Les jours devinrent des mois, les mois devinrent des années et ils finirent par tomber amoureux l’un de l’autre. Papa n’avait que faire du physique de maman, il voyait en elle la jeune femme intelligente et charmante qu’elle était. Ils décidèrent de vivre ensemble dans la chaumière et peu de temps après je suis venue au monde.

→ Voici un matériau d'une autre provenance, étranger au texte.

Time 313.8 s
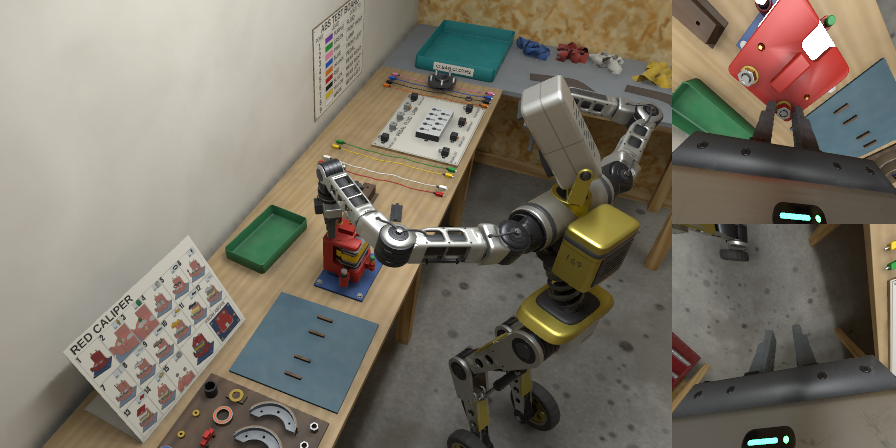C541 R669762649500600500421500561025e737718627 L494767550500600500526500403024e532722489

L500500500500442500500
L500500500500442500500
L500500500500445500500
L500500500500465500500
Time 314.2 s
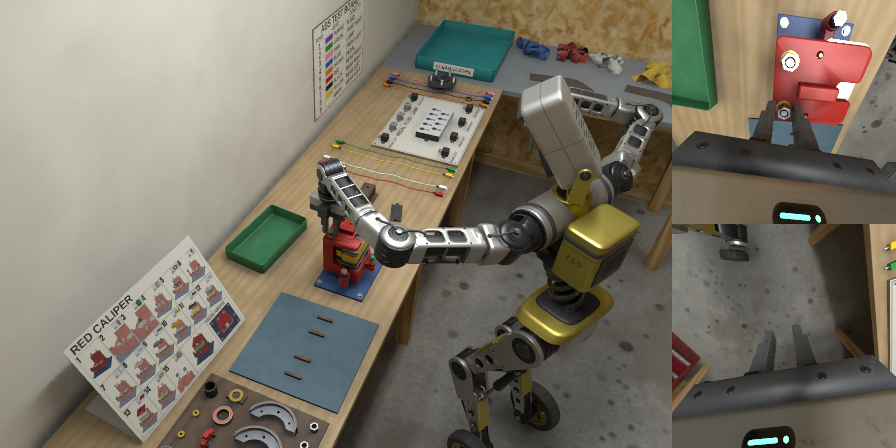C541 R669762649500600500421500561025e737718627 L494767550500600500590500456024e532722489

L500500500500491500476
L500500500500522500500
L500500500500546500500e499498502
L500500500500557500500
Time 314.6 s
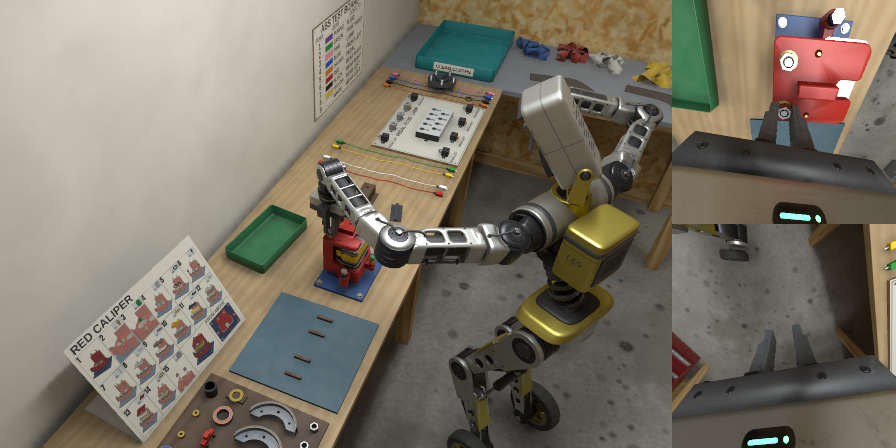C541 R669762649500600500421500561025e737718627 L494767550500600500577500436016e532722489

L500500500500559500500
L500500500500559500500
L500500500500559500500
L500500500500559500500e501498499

Dit comme ça, cette histoire d’amour parait merveilleuse mais quelques jours après ma naissance, des gens de l’extérieur armés de fourches, de faux et d’outils en tout genre sont arrivés près de la chaumière. Papa était dehors en train de jardiner et lorsqu’ils l’ont vu, ils se sont rués sur lui en le traitant de traître et de monstre. En entendant tout ces cris, à l’intérieur de la maison, maman prit peur et me posa sur le lit pour aller voir se qu’il se passait. Lorsqu’elle ouvrit la porte, il était trop tard, les gens de l’extérieur avaient tué papa. Elle entra alors dans une colère noire et utilisa les sorts dévastateurs les plus puissants qu’elle connaissait pour anéantir les agresseurs. Tous moururent dans d’atroces souffrances puis elle fondit en larmes auprès du corps inerte et méconnaissable de papa.
Ca c’était l’histoire de la mort de papa, maintenant, laissez moi vous raconter la mienne.
Depuis ce jour tragique maman vouait une haine contre les gens de l’extérieur si profonde qu’elle me l’avait transmise. Je détestais ces gens pour ce qu’ils avaient fait, ils m’avaient privé de mon papa ! Maman commença dès mon plus jeune âge à me former aux arts de la magie des sorcières. Très vite j’ai porté la robe et le chapeau noirs. Elle m’a appris aussi à survivre seule dans ce bois, pour cela, nous partions régulièrement camper et elle m’expliquait tout ce qu’il y avait à savoir. Et quand nous croisions des gens de l’extérieur, maman entrait dans une rage intense et les tuait sans même leur laisser le temps de dire un mot. Et moi, à côté, je regardais, même que je participais parfois au massacre.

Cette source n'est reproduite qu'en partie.